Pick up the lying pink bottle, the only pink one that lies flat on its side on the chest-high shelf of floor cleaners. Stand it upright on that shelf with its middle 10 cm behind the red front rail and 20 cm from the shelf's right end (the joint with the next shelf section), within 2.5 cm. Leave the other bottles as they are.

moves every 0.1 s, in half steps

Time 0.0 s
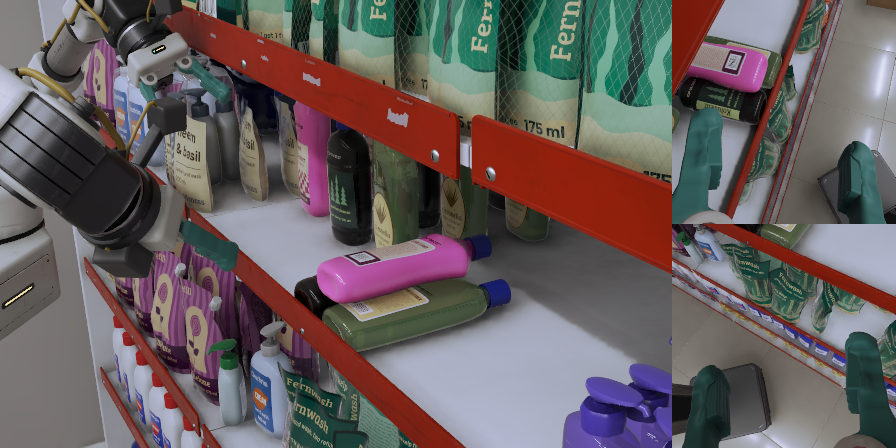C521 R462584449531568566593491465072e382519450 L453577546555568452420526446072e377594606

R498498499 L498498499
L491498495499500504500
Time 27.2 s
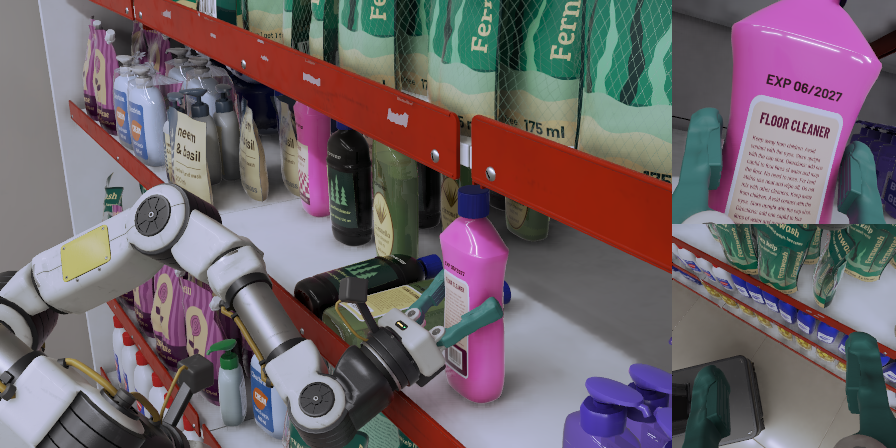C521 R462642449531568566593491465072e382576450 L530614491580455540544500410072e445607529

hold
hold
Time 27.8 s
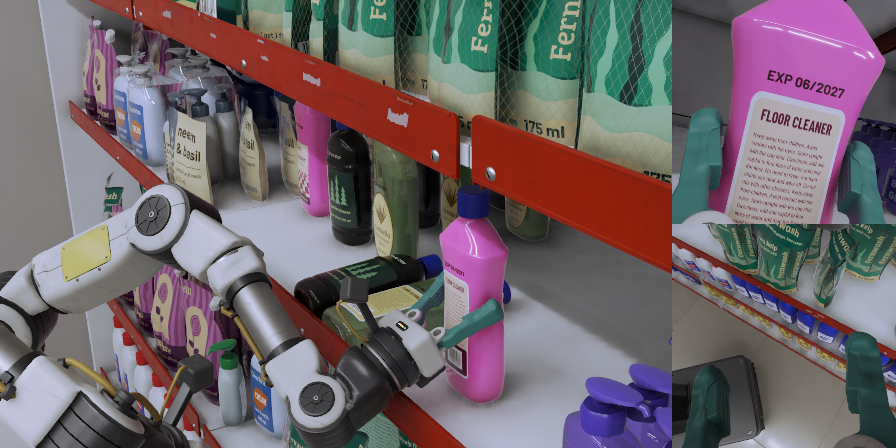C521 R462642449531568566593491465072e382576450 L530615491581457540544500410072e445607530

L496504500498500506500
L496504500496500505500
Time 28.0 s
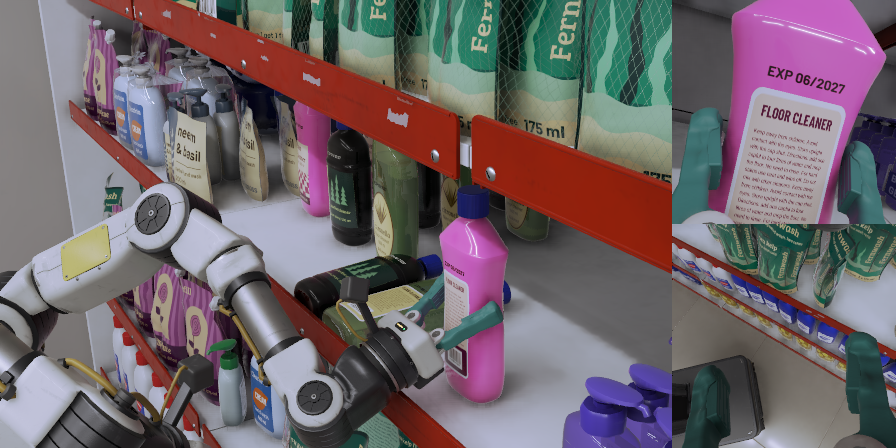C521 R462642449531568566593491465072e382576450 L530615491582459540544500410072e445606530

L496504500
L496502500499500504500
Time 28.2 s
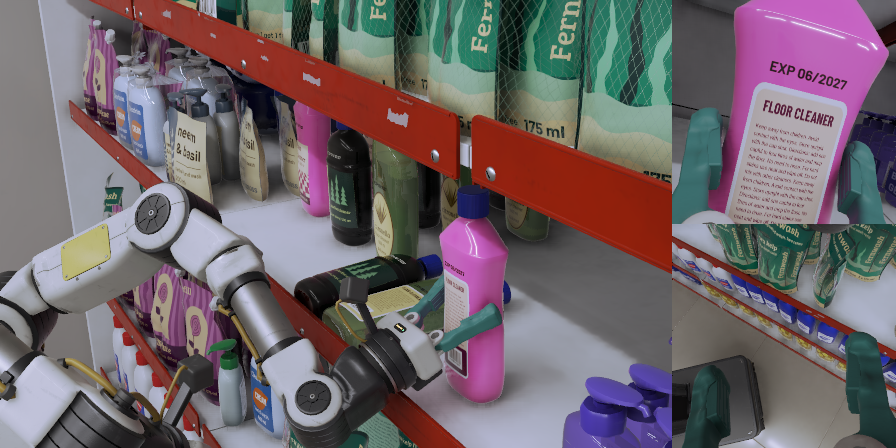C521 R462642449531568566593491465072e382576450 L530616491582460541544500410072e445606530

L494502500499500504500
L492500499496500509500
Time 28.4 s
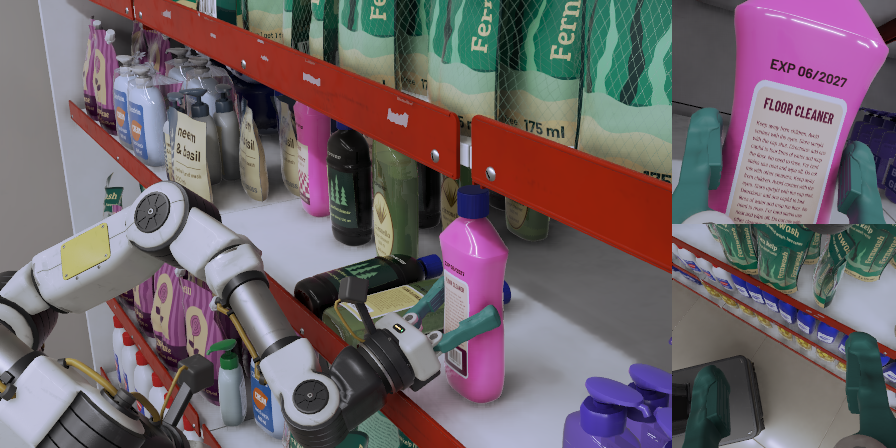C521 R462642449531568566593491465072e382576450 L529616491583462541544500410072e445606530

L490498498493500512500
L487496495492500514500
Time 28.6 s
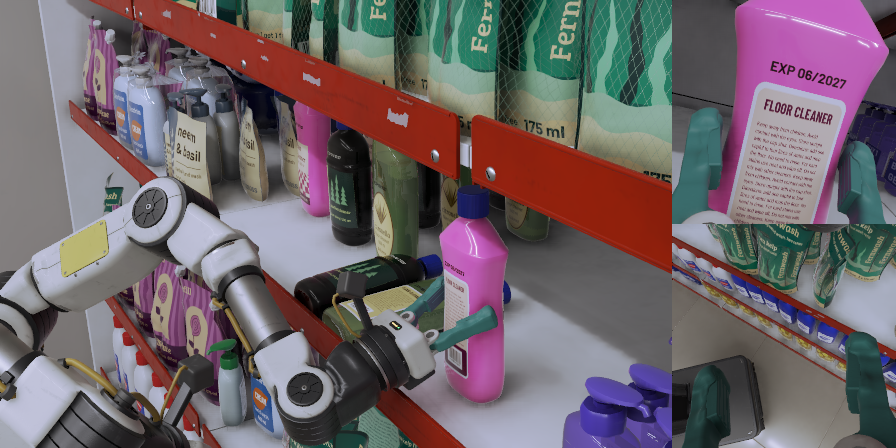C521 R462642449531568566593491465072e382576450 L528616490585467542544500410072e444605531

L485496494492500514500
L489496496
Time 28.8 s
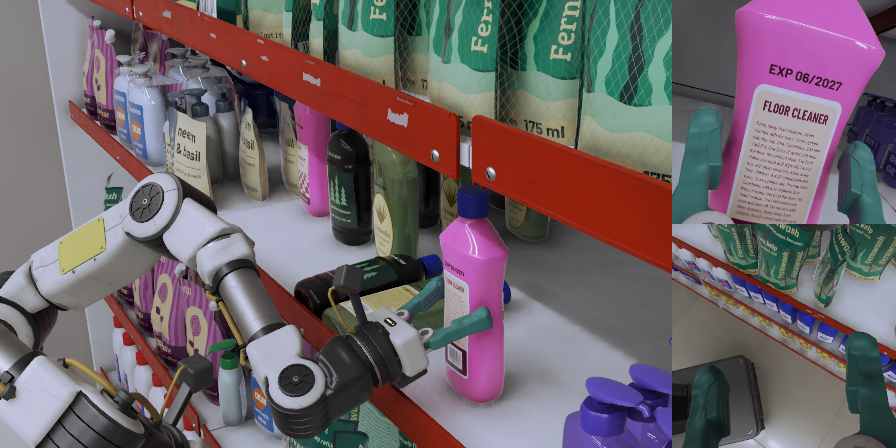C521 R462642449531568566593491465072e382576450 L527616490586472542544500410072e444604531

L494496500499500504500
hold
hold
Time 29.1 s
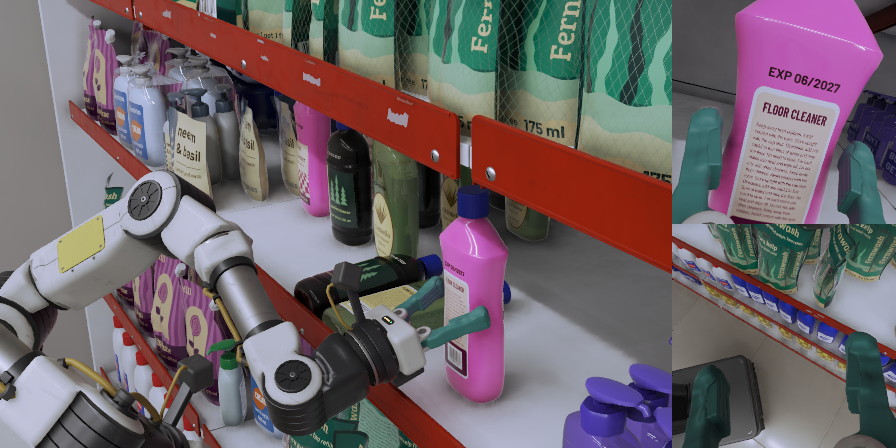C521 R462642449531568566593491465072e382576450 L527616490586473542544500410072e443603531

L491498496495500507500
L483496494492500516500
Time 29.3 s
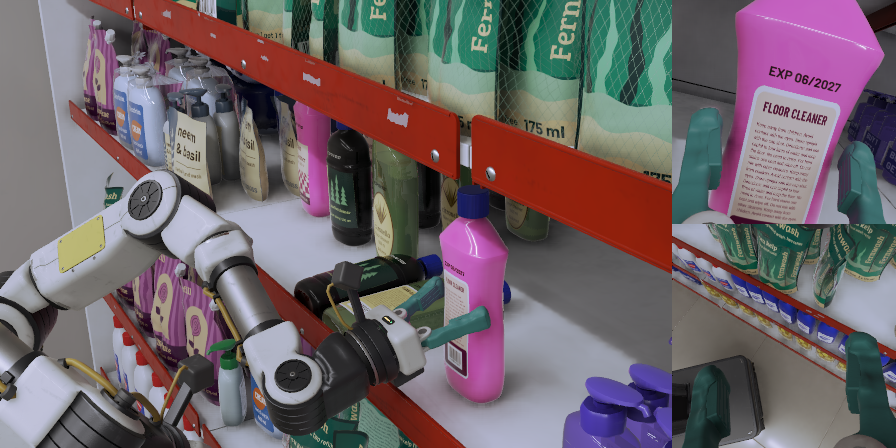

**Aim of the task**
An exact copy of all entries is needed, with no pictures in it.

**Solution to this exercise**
Pick up the lying pink bottle, the only pink one that lies flat on its side on the chest-high shelf of floor cleaners. Stand it upright on that shelf with its middle 10 cm behind the red front rail and 20 cm from the shelf's right end (the joint with the next shelf section), within 2.5 cm. Leave the other bottles as they are.

moves every 0.1 s, in half steps

Time 0.0 s
C521 R462584449531568566593491465072e382519450 L453577546555568452420526446072e377594606

R498498499 L498498499
L491498495499500504500
Time 27.2 s
C521 R462642449531568566593491465072e382576450 L530614491580455540544500410072e445607529

hold
hold
Time 27.8 s
C521 R462642449531568566593491465072e382576450 L530615491581457540544500410072e445607530

L496504500498500506500
L496504500496500505500
Time 28.0 s
C521 R462642449531568566593491465072e382576450 L530615491582459540544500410072e445606530

L496504500
L496502500499500504500
Time 28.2 s
C521 R462642449531568566593491465072e382576450 L530616491582460541544500410072e445606530

L494502500499500504500
L492500499496500509500
Time 28.4 s
C521 R462642449531568566593491465072e382576450 L529616491583462541544500410072e445606530

L490498498493500512500
L487496495492500514500
Time 28.6 s
C521 R462642449531568566593491465072e382576450 L528616490585467542544500410072e444605531

L485496494492500514500
L489496496
Time 28.8 s
C521 R462642449531568566593491465072e382576450 L527616490586472542544500410072e444604531

L494496500499500504500
hold
hold
Time 29.1 s
C521 R462642449531568566593491465072e382576450 L527616490586473542544500410072e443603531

L491498496495500507500
L483496494492500516500
Time 29.3 s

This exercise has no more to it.